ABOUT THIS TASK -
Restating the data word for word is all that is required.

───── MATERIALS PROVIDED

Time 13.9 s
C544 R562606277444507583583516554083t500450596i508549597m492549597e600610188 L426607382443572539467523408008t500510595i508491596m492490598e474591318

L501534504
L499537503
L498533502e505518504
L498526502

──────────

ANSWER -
Time 13.9 s
C544 R562606277444507583583516554083t500450596i508549597m492549597e600610188 L426607382443572539467523408008t500510595i508491596m492490598e474591318

L501534504
L499537503
L498533502e505518504
L498526502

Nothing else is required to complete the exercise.